Because of the complexity of RA sources and regeneration techniques, an RA's properties show large variations in its microstructure and physical, mechanical, and chemical properties [1]. The test values show a large variability; the same single property index of different sets maybe has a large difference of the whole property, so the whole property of RA could not be only expressed by a single property index. Adopting the Euclidean distance method and Mahalanobis distance method, respectively, in evaluating the single and whole property of RA is proposed in this paper. The flow chart is demonstrated in Figure 1.

2. Test and Analysis of the Characteristic of RA Used

2.1. Aggregate Characteristic Test. Two types of aggregates were used in the present study: (1) RA produced from the old building foundation concrete on the twentieth century, 1980s. Its strength was equivalent to C20, and the coarse aggregate was comprised of pebbles. The production process stages of RA were pretreatment, crushing, grinding, screening, and washing. (2) NA is made from granite.

The RAs used in the present study were screened into three different sizes (4.75-9.50 mm, 4.75-13.2 mm, and 9.50-19.0 mm) with the same processing method. After sampling, the aggregates were sieved with 4.75 mm standard sieve and then rinsed with water to ensure that they are free of dirt and dust (see Figure 2) [11].

The properties of the RA and NA, such as apparent relative density, water absorption, crushed value, wear value, and the adhesion, were tested according to the Chinese standard. Table 1 presents the results from the above-described tests.

As indicated in Table 1, the properties of NA tested satisfy all commonly acceptance, while RAs had higher water absorption and lower adhesion to asphalt values than the listed, commonly accepted values.

2.2. Aggregate Characteristic Analysis. As shown in Table 1, the apparent relative densities of RA with different particle sizes are similar, and they are all slightly lower than those of NA. In addition, the water absorption of RA is much higher than that of NA for the same size of aggregate. These may be mainly attributed to the high porosity, or low density, of the mortar adhered on the surface of the aggregate. In addition, during the production process of RA, mechanical crushing, particle collision, and sliding also produce microcracks in the aggregate, and these will result in an increase in the aggregate porosity and a decrease in the apparent relative density. The porous mortar and fine cracks are also responsible for the high water absorption of the RAs. Furthermore, the high silt content on the surface of the RA particles may also help to increase the rate and amount of water absorption.

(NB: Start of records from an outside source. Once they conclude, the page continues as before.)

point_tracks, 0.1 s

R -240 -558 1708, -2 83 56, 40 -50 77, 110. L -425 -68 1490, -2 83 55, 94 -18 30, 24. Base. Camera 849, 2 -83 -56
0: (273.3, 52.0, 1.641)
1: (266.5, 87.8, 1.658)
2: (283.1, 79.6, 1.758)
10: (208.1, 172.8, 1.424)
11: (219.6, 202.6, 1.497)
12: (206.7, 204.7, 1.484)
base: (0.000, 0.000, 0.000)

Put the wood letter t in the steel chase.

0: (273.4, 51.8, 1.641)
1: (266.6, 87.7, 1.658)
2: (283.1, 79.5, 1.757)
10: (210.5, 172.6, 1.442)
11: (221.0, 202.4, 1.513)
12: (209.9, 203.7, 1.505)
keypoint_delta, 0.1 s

The crush values of RAs are clearly lower than those of NA. And the degree of abrasion of RAs is all lower than that of NA. A main reason for these is that the RAs had already gone through a crushing process during recycling. After crushing, washing, and sieving, the RAs had high pebble content with good integrity. As a result, the RAs used in this study had a higher crushing and abrasion resistance than the NA. This suggests that the lower the strength of the original concrete, the smaller the damage degree in the process of the aggregate regeneration and the better the property of resistance to crushing of the recycled aggregate.

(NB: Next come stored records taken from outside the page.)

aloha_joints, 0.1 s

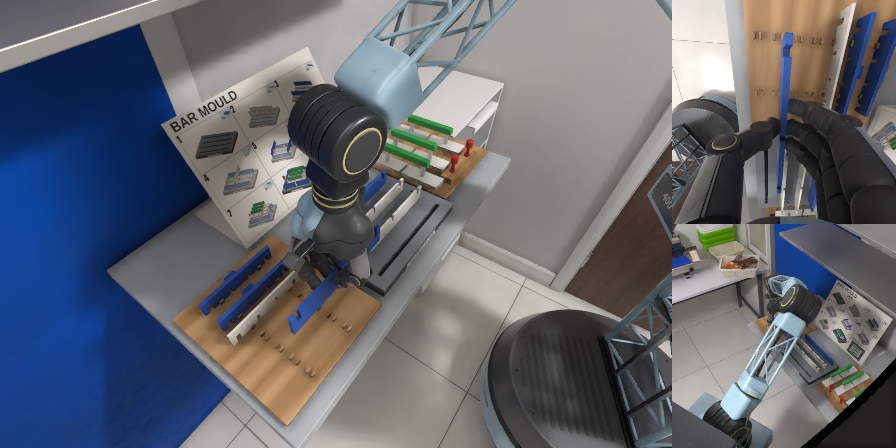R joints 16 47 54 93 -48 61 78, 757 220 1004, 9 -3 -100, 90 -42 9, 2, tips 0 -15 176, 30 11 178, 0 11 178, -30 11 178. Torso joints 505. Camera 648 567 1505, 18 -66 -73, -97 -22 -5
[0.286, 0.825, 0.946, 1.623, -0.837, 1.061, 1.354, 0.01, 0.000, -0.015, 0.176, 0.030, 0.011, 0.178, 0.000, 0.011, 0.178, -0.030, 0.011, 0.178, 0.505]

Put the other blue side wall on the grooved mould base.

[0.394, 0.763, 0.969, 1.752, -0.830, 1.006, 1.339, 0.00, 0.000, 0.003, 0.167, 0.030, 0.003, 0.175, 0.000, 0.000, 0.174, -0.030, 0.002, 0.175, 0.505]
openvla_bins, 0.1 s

Adhesion of aggregate to asphalt is critical for the property of asphalt concrete pavements. Table 1 shows that among three RA samples tested, two had adhesion level values less than 4 as required. It was observed during the adhesion testing that the general peeling area was around 10%, and localized peeling area summed up to 30%. The weak adhesion of RA may be related to the reaction of water soluble ions leaching out from the adhered mortar on the aggregate surface with the carboxylic acids of asphalts.

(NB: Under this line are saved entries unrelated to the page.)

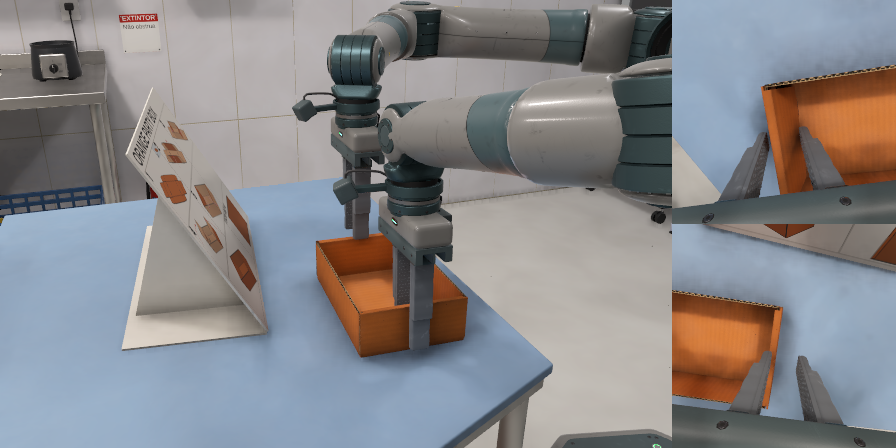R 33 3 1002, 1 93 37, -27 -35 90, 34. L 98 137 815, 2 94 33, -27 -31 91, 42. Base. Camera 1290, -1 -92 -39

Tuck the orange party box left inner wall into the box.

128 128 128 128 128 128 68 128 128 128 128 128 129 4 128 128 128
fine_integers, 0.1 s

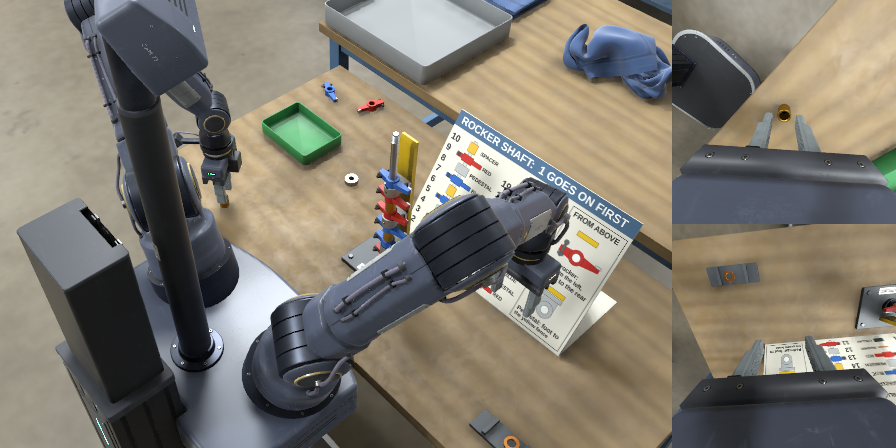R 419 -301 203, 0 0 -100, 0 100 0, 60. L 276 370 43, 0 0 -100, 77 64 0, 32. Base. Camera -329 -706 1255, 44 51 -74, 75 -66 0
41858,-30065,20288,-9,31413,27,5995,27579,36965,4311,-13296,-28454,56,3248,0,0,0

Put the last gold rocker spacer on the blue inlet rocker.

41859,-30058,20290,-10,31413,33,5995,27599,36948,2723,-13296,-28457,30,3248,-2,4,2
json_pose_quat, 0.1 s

A scanning electron microscope (SEM) was used to observe the microstructure of RA and NA, as shown in Figure 3.

It can be seen that RA possesses a large number of pores and microcracks internally caused by the accumulated damage during crushing, leading to an increase in the void ratio, water absorption, and crush value (shown in Figure 3). Compared to the surface structure of NA, the asphalt bonding material can penetrate into the RA surface more easily. Further, the strength of interface may be improved.

In summary, for the RA from low strength concrete, except for the water absorption rate, the other properties of RA appear better than that of NA. Perhaps this is a special case; more extensive investigation may need to be done.

3. Variability Analysis of the RA Property

3.1. Property Data of RA Tested and Investigated. RA properties can be evaluated by some experimental indices, which include property density, water absorption, needle and flakiness content, and crushing value [12-14].

Sixteen groups of RAs were selected from pavements and buildings, respectively [15,16]. Most of the property data were investigated except for groups E, F, and NAs, which were tested by ourselves in the laboratory. All of the RAs were crushed by the jaw-crush method (see Tables 2 and 3).

As shown in Tables 2 and 3, the basic property data of the NA are generally property density at 2.63 g/[cm.sup.3]; water absorption at 1.6%; needle and flakiness content at 5.2%; and crushing value at 9.6%.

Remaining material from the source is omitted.